Supported Topologies

Floodlight currently features two reactive packet forwarding applications, which have different behaviors and work with topologies as described below:

  • With Forwarding: Enabled by default right out of the box, Forwarding enables end-to-end packet forwarding between any two devices in the following network topologies:
    • Within an OpenFlow island*:  When any device A sends a packet towards device B in the same OpenFlow island, Forwarding computes a single shortest path between A and B.
    • OpenFlow islands with Non-OpenFlow islands between/among them:  Every OpenFlow island may have exactly one link connecting to a non-OpenFlow island.  In addition, the OpenFlow and non-OpenFlow islands together may not form loops (as shown in Figure 3).  Every device would have an attachment point on each OpenFlow island. Forwarding computes a single shortest path in each OpenFlow island and expects packets to be forwarded in the non-OpenFlow islands (i.e., assuming each non-OF island is a single L2 broadcast domain).

Fig. 1.  Example network topology that works with Floodlight.

Fig. 2. Example network topology that does not work with Floodlight as OpenFlow Island 1 has two links connecting to the non-OpenFlow Island.

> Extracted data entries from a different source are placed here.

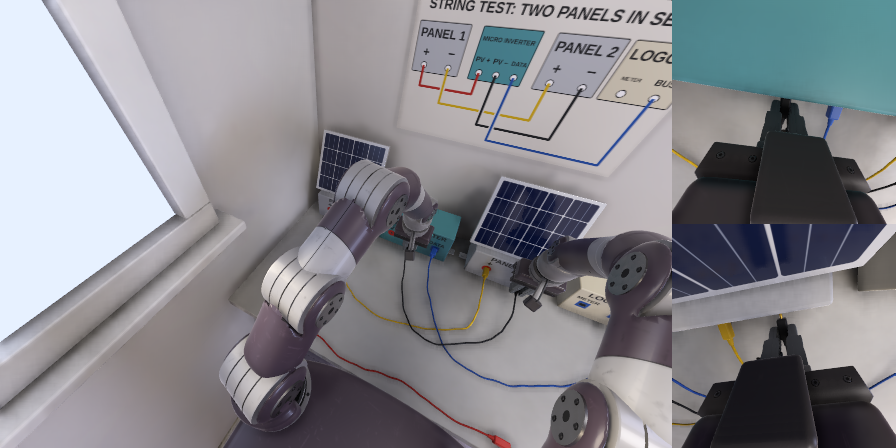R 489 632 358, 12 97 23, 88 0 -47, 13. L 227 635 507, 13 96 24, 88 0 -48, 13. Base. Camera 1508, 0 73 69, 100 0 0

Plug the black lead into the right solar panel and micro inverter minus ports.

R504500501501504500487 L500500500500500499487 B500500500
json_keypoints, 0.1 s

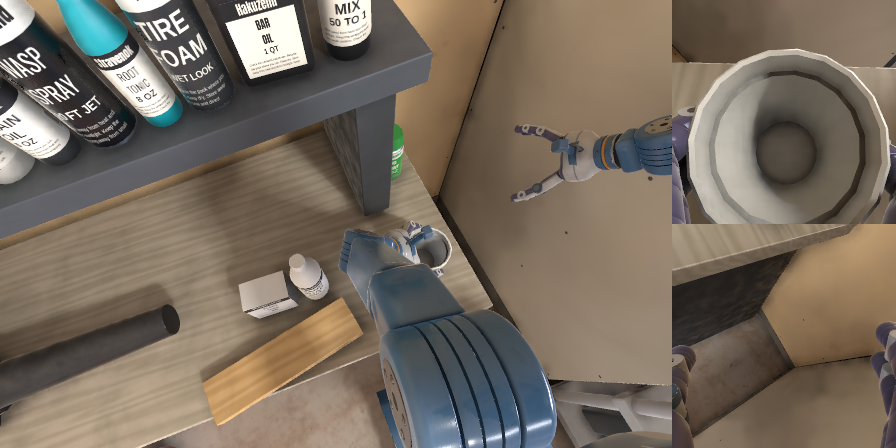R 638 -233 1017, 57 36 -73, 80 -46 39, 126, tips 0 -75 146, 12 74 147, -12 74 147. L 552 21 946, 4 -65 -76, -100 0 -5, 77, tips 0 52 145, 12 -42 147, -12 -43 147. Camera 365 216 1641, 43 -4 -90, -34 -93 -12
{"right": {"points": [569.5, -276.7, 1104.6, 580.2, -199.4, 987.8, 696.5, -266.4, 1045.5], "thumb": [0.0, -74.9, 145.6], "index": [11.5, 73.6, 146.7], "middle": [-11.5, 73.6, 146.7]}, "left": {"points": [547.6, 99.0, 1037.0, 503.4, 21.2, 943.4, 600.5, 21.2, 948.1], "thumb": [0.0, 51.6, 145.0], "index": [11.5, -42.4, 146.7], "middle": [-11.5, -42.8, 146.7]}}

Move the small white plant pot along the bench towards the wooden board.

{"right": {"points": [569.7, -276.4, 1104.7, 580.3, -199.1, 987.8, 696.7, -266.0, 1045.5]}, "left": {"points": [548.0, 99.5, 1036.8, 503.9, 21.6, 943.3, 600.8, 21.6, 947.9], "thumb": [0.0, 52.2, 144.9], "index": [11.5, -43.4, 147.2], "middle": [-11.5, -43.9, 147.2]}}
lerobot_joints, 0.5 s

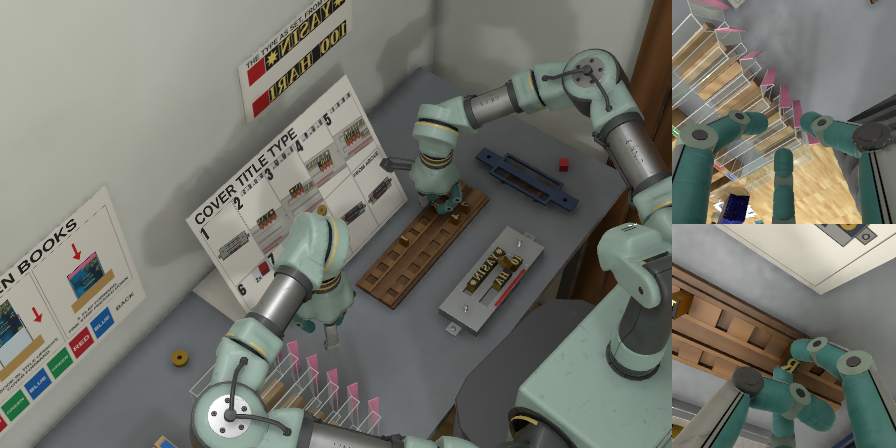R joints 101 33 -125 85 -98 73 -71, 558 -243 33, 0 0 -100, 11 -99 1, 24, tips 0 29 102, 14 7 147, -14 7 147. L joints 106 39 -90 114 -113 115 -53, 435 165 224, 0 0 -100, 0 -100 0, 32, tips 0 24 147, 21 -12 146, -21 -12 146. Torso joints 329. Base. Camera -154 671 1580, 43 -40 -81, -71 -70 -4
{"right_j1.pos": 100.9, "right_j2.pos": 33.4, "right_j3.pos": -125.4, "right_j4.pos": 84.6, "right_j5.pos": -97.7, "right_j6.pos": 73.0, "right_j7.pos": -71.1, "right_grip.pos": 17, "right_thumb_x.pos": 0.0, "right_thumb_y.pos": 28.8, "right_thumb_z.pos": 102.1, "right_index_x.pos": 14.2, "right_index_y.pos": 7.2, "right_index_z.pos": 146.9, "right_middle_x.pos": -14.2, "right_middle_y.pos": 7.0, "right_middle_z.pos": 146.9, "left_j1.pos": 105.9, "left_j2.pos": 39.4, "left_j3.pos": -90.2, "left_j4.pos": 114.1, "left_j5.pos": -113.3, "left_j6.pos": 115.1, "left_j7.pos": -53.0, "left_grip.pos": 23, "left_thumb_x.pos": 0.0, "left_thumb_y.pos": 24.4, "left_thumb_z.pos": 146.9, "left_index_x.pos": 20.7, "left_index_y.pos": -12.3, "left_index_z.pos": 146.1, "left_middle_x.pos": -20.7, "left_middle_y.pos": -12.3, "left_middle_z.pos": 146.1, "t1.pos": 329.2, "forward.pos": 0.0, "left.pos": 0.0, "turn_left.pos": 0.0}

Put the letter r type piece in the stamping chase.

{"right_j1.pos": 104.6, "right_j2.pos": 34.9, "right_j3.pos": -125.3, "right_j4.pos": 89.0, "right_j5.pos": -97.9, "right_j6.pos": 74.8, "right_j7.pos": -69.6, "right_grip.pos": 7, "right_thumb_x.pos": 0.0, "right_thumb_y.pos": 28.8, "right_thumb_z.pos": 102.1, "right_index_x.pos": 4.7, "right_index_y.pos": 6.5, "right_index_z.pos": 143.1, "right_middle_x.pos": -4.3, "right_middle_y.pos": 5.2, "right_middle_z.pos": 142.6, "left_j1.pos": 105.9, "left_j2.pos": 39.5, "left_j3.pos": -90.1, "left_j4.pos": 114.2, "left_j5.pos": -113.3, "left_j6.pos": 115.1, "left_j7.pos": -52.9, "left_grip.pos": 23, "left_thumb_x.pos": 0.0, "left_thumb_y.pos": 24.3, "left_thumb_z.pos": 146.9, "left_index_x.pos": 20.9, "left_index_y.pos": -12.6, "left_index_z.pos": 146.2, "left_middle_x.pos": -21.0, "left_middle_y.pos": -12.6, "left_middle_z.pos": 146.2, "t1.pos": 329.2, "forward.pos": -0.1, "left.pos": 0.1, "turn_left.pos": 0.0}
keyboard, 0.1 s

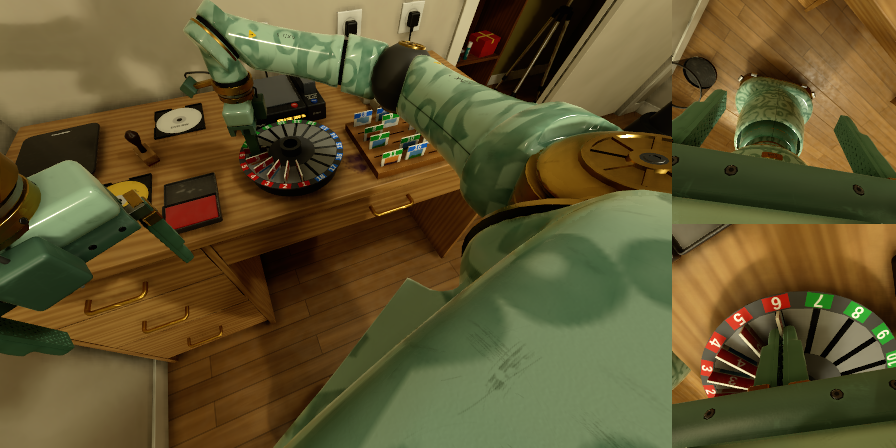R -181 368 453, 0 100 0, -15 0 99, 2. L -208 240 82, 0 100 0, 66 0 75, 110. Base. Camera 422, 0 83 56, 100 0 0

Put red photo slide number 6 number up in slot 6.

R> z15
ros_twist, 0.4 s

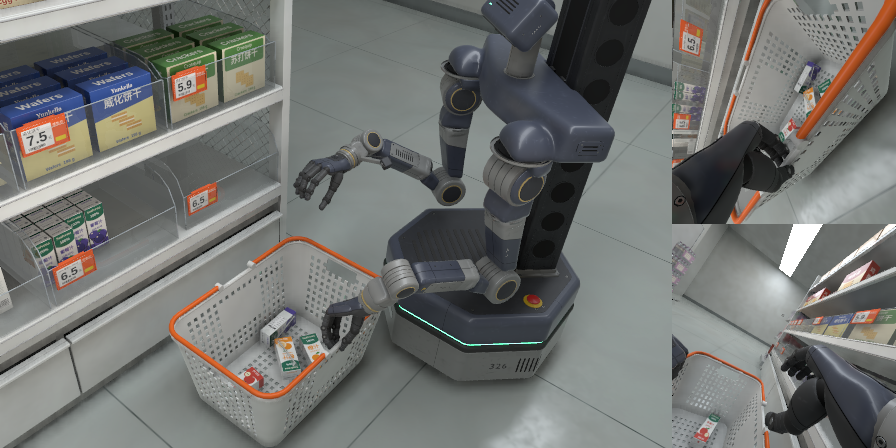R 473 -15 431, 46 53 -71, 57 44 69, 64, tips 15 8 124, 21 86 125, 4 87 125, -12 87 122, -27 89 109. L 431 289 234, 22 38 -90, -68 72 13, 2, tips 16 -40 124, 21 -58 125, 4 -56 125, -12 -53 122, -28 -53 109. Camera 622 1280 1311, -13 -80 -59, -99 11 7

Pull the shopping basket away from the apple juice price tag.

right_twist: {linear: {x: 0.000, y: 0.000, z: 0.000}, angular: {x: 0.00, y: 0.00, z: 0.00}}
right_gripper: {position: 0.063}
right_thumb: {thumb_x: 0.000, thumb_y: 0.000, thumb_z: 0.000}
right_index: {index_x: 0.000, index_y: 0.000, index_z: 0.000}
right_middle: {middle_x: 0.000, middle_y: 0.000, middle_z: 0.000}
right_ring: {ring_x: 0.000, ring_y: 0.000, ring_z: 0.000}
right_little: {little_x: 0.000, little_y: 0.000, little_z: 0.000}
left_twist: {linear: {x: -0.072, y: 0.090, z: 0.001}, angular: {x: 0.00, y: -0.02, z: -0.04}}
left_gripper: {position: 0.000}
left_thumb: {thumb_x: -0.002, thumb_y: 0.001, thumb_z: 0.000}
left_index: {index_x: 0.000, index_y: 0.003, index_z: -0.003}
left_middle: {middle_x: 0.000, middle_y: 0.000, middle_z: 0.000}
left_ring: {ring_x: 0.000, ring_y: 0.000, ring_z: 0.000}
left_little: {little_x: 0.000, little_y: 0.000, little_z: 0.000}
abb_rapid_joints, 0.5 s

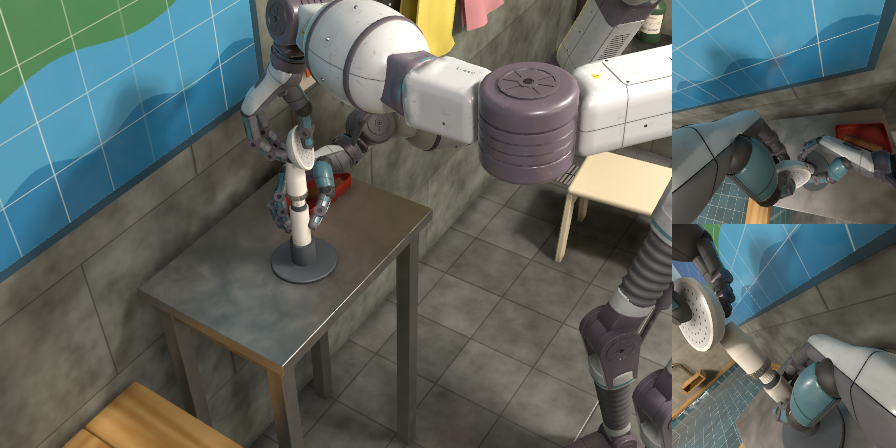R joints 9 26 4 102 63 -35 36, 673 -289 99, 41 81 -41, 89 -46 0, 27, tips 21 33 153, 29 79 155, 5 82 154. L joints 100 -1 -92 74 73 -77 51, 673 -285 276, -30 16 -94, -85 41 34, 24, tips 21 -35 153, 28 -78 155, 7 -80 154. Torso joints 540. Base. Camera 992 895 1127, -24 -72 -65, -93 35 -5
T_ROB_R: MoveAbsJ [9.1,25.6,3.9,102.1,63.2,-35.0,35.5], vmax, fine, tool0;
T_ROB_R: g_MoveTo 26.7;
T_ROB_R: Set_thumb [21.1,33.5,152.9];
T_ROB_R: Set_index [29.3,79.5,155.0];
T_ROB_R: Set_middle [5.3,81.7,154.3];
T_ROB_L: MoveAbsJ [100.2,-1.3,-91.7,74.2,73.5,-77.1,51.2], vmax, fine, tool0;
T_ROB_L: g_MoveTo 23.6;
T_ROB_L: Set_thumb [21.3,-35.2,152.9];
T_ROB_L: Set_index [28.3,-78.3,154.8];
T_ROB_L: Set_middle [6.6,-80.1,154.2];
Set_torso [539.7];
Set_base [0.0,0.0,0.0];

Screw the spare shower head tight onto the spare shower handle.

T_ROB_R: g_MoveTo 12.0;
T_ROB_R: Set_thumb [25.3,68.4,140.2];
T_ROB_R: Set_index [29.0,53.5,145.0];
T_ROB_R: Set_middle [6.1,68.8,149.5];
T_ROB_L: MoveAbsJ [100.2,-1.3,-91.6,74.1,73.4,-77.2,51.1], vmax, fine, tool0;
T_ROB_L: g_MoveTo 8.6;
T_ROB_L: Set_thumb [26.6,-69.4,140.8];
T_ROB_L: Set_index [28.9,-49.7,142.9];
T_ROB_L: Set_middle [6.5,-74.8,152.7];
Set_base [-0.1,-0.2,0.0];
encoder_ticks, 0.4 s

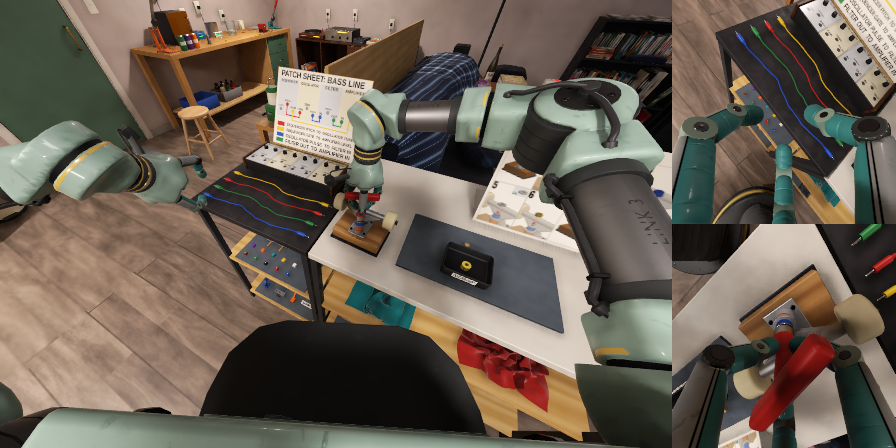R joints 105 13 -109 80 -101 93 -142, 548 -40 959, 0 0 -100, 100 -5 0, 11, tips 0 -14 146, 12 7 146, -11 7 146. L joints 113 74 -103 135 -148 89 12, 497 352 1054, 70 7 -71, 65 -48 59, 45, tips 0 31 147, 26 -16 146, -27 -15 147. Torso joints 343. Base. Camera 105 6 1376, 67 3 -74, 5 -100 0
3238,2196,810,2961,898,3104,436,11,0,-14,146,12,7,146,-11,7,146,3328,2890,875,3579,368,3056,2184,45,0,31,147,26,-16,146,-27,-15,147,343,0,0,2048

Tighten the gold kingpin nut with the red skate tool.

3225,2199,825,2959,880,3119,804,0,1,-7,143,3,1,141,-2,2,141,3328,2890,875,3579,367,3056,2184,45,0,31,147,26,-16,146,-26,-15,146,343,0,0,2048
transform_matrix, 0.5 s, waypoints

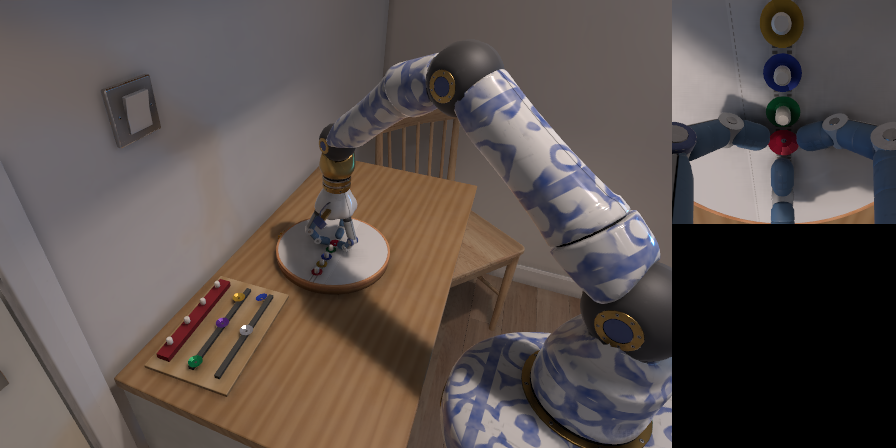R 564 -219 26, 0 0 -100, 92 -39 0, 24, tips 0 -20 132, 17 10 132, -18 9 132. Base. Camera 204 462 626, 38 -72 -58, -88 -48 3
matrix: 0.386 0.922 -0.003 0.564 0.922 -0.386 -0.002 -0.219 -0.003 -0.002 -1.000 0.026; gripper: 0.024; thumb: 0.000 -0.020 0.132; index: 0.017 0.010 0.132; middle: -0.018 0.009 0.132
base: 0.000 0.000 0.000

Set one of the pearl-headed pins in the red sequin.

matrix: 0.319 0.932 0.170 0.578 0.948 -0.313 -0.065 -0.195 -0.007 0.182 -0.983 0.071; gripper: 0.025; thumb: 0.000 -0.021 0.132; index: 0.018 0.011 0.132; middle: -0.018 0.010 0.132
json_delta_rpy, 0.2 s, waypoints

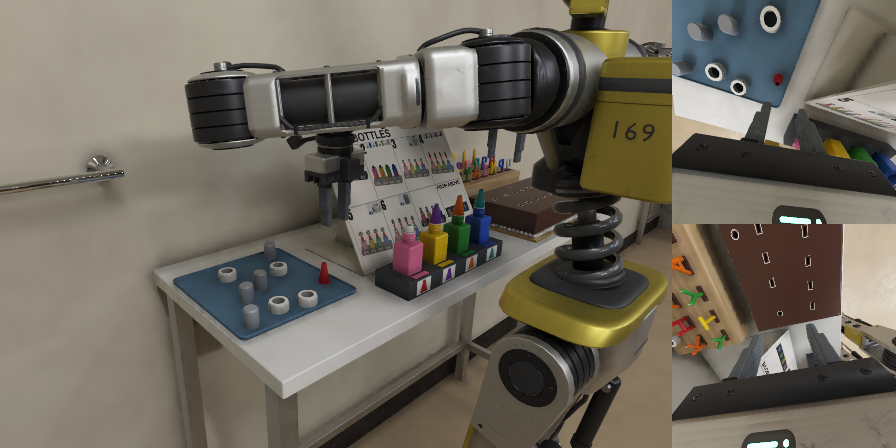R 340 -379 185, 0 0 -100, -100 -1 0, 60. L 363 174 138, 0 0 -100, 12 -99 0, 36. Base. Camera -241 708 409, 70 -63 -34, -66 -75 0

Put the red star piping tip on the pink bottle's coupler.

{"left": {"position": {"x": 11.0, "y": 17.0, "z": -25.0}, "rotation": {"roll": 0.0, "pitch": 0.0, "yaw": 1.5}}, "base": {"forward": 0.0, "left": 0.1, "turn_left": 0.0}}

Fig. 3. Example network topology that does not work with Floodlight as OpenFlow and non-OpenFlow islands form a loop, even though every OpenFlow island is connected to a non-OpenFlow island through only one link.

    • Paths installed by forwarding times out whenever no traffic is sent over the path for more than the specified timeout interval (default 5 sec).
  • With Learning Switch: A simple L2 learning switch
    • for use in any number of OpenFlow islands, even with non-OpenFlow L2 islands in between
    • cannot work if switches in an island form loop topology, or islands form loop topology
    • much less efficient in forwarding performance than the other approaches
  • In addition, Floodlight also provides a Static Flow Entry Pusher application and a Circuit Pusher application that allow users to proactively install forwarding paths in the network
    • Static Flow Entry Pusher allows installing flow entries switch by switch, thereby creating forwarding paths based on explicit choice of switch-ports by the user
    • CircuitPusher builds upon Static Flow Entry Pusher, Device Manager, and Routing services based on their REST API to build single shortest path circuits within a single OpenFlow island. 

* The terms "islands" and "clusters" are used interchangeably. An OpenFlow island/cluster is a connected set of OpenFlow switches with devices connected to any of them. Analogously, a non-OpenFlow island/cluster is a connected set of non-OpenFlow switches with devices connected to any of them.